Page 1 of 1

[SOLVED] Password being shown in url bar

Posted: Sun Apr 23, 2006 7:39 am
by m0u53m4t
Here is my basic login thing:

Code: Select all

<?php 
$username = $_GET["username"];
$password = md5($_GET["password"]);


if ($username == 'John' && $password == '5f4dcc3b5aa765d61d8327deb882cf99') { 
   echo 'Correct username and password'; 
} 
else { 
   echo 'Incorrect username and password'; 
} 
?>
But I use the method 'get' on my html, and therefore you can read the password in the url bar! What would I have to change to be able to change the html to use post?

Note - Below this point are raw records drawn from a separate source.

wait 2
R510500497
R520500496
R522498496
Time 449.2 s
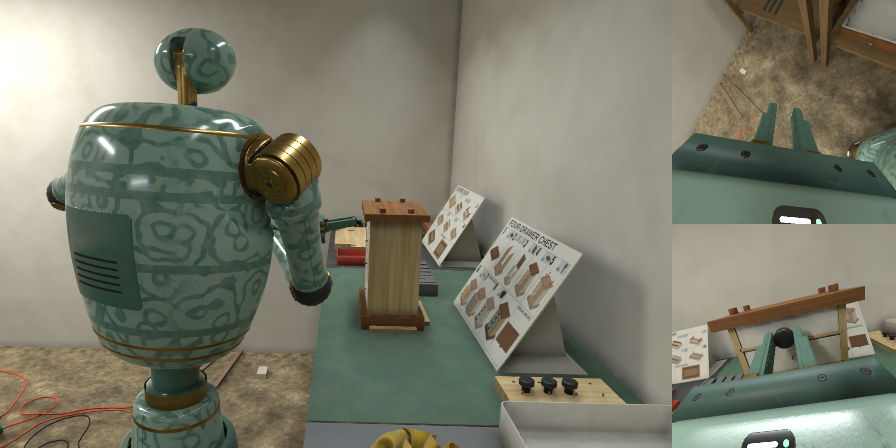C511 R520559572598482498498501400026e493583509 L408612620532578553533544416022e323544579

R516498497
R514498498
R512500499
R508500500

Posted: Sun Apr 23, 2006 7:42 am
by Chris Corbyn
<form method="post" ... > ? :?

Posted: Sun Apr 23, 2006 7:44 am
by m0u53m4t
Yes sorry, I got that, I meant in the php. I just changed the two at the top to

Code: Select all

$username = $_POST["username"];
$password = md5($_POST["password"]);
and it worked :P

Posted: Sun Apr 23, 2006 7:51 am
by m0u53m4t
Is it more secure to use

Code: Select all

$password = crc32(md5($_POST["password"]));
instead of just md5 btw?

Posted: Sun Apr 23, 2006 7:53 am
by Chris Corbyn
m0u53m4t wrote:Is it more secure to use

Code: Select all

$password = crc32(md5($_POST["password"]));
instead of just md5 btw?
No it's less secure since once you start hashing hashes you're more likely to generate collisions.

Posted: Sun Apr 23, 2006 8:33 am
by m0u53m4t
so $password = md5(crc32(sha1($_POST["password"]))); is less secure than $password = md5($_POST["password"]); ???

Posted: Sun Apr 23, 2006 9:05 am
by timvw
m0u53m4t wrote:so $password = md5(crc32(sha1($_POST["password"]))); is less secure than $password = md5($_POST["password"]); ???
CRC returns a number that exists out of 32 bits. Thus one only has to try 2 ^ 32 bit combinations...

Posted: Sun Apr 23, 2006 9:42 am
by m0u53m4t
So whats the most secure hash I can use?

Posted: Sun Apr 23, 2006 10:13 am
by feyd
Portable across all PHP 4 installs? SHA256. Look in Code Snippets for a class that performs such a function.